Like his previous book (reviewed here), The Impeachment of Abraham Lincoln, a counterfactual tour de force, Stephen Carter's Back Channel centers on a crucial moment in American history. This new novel even manages to up the ante: what's at stake is the threat of nuclear war. But while this look behind the scenes of the Cuban Missile Crisis always keeps the all-too-real possibility of that impossible-to-grasp outcome in mind, it does much more as well: Back Channel has enough ideas, angles, and genial provocations to fuel a whole shelf of ordinary novels. It is, in fact, the best book to date by a writer who, not so long ago, was widely regarded as a public intellectual who had leveraged his clout to moonlight in fiction. (Not a REAL novelist, you understand—certainly not a serious practitioner of "literary fiction.") Me? I think of Carter as a novelist who teaches law and has interesting things to say about all kinds of subjects.

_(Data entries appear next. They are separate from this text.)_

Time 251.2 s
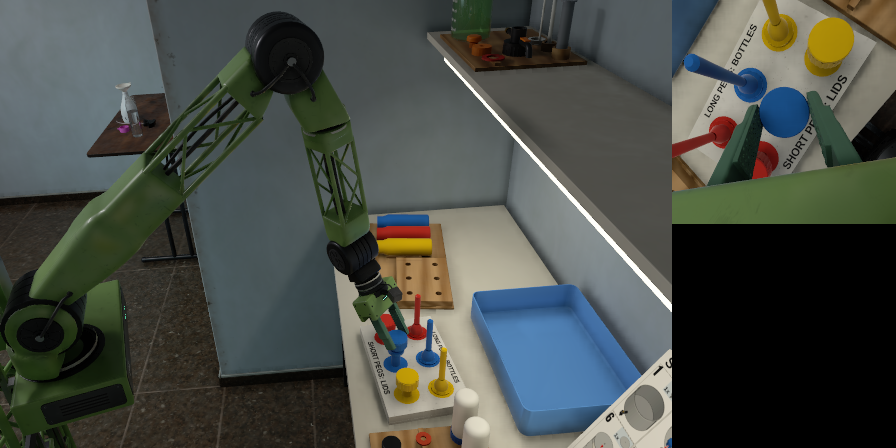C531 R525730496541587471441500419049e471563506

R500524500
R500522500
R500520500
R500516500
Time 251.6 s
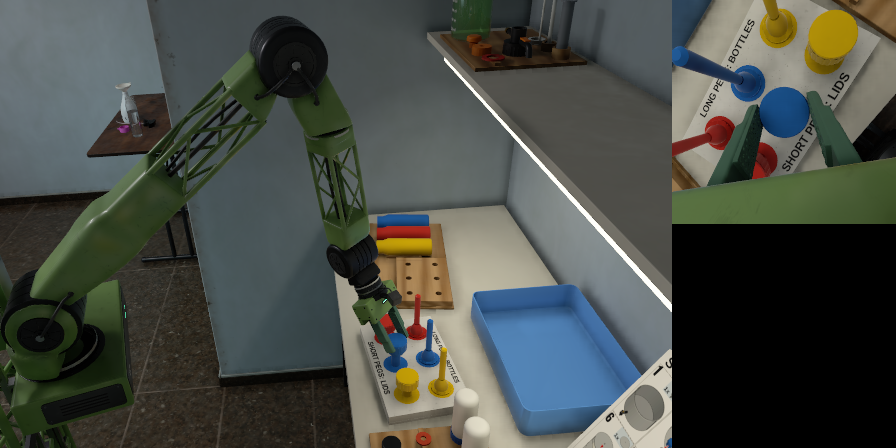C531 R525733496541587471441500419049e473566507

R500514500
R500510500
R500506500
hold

Back Channel is a spy novel, a Washington novel, a JFK novel; and the latest installment in Carter's fictional history of "the darker nation." (Readers who've followed Carter closely will also note a particular connection with his book Jericho's Fall.) And because Carter is a chess buff, we get some glimpses of Bobby Fischer (who appears here with all of his quirks and his loathsome obsessions). More centrally, this is a novel about another sort of chess, the province of the legendary Lorenz Niemeyer, a professor at Cornell who teaches a popular course on "Conflict Theory" and advises the White House on nuclear strategy. (For the fictional character Niemeyer, Carter has borrowed traits from some of Niemeyer's real-life counterparts.)
And Back Channel shares still more with The Impeachment of Abraham Lincoln: a brilliant young black woman as protagonist. Margo Jenson, a 19-year-old student at Cornell (enrolled in Niemeyer's course on "Conflict Theory"), is not a clone of Abigail Canner, the 21-year-old protagonist of The Impeachment of Abraham Lincoln, but—in addition to being smart, attractive, and exceptionally resourceful—both of them are refreshingly plausible as women of their time, not citizens of the 21st century transported for novelistic purposes to earlier, more benighted eras.
How Margo becomes involved, so to speak, with President Kennedy as the "back channel" for secret negotiations with Khrushchev—negotiations intended to avert nuclear war while circumventing interference from hardliners on both sides of the Iron Curtain—is for you to discover as the story unfolds. Suffice it to say that Carter is clear-sighted in his depiction of the hubris, petty maneuvering, cruel detachment, and many other manifestations of original sin bedeviling our Republic, while managing to resist the temptation of self-flattering cynicism, on the one hand, or partisan finger-pointing, on the other.
Carter's uncompromising lucidity is tonic, but Back Channel is also simply a delight to read. (How odd that a book which soberly considers the threat of nuclear annihilation should also be so funny! But we are strange creatures, aren't we?) Do not miss the "Author's Note" and the "Historical Notes and Acknowledgments" at the end, where Carter says a bit about his sources and his calculated departures from the historical record. And one final note: If you savor well-made books, you'll enjoy holding a copy of Back Channel; it comes with a superb retro dust-jacket designed by Oliver Munday.
John Wilson is the editor of Books & Culture.